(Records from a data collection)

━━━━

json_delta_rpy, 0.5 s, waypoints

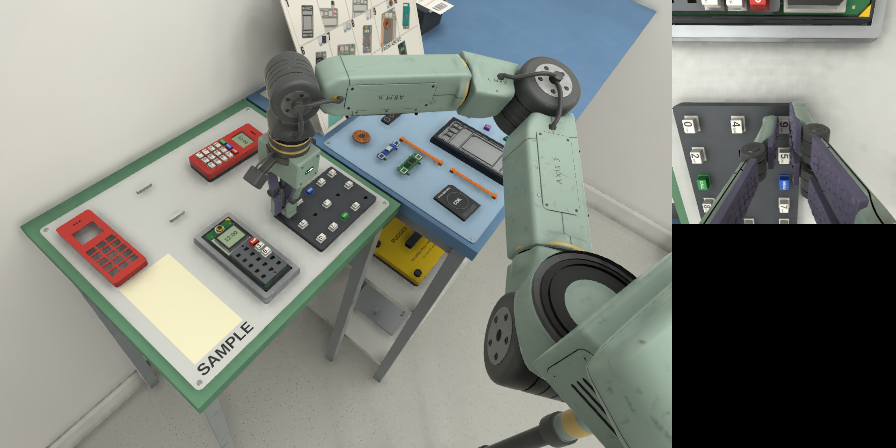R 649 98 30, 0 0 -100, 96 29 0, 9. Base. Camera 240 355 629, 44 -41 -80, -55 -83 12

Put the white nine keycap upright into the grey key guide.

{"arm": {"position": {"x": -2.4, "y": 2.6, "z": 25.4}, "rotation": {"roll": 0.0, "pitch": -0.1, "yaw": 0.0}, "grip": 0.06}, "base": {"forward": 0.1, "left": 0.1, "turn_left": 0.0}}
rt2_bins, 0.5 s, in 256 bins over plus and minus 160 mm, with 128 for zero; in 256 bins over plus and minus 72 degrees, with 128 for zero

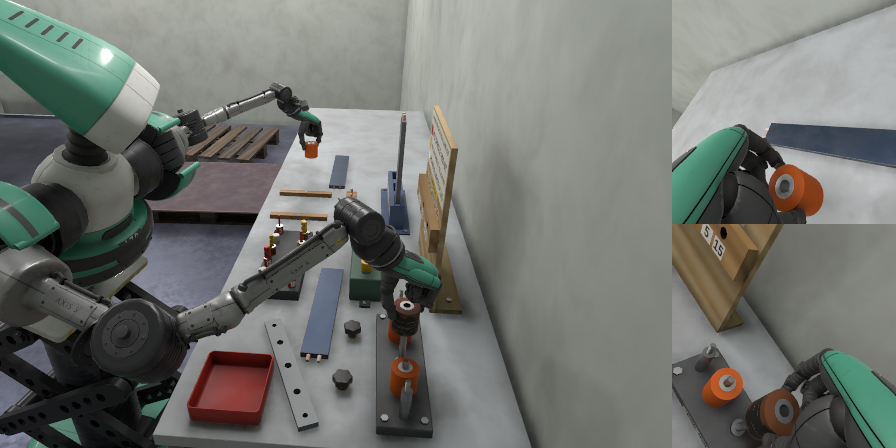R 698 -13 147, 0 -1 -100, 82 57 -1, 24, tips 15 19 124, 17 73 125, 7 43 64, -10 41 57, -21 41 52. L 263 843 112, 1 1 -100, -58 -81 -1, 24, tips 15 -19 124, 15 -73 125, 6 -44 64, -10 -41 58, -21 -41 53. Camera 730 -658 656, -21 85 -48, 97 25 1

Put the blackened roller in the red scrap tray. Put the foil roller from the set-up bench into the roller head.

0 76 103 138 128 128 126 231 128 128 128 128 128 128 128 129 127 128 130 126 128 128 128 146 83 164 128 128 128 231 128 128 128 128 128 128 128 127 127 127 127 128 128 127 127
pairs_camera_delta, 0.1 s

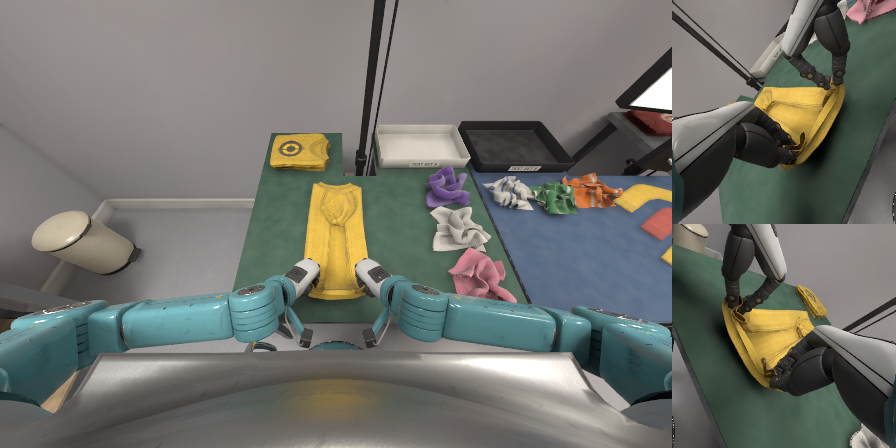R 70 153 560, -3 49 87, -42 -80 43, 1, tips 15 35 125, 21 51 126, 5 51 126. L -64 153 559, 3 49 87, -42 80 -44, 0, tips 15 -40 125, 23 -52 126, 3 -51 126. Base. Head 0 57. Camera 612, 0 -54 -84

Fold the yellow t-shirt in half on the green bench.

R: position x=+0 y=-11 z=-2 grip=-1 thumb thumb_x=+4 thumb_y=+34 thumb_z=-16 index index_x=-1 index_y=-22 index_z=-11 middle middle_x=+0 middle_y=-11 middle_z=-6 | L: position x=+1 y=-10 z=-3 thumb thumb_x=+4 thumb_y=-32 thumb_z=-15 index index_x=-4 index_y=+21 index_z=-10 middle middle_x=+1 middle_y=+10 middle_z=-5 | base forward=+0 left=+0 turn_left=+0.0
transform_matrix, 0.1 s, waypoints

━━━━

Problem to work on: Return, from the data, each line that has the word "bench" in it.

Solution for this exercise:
Put the blackened roller in the red scrap tray. Put the foil roller from the set-up bench into the roller head.
Fold the yellow t-shirt in half on the green bench.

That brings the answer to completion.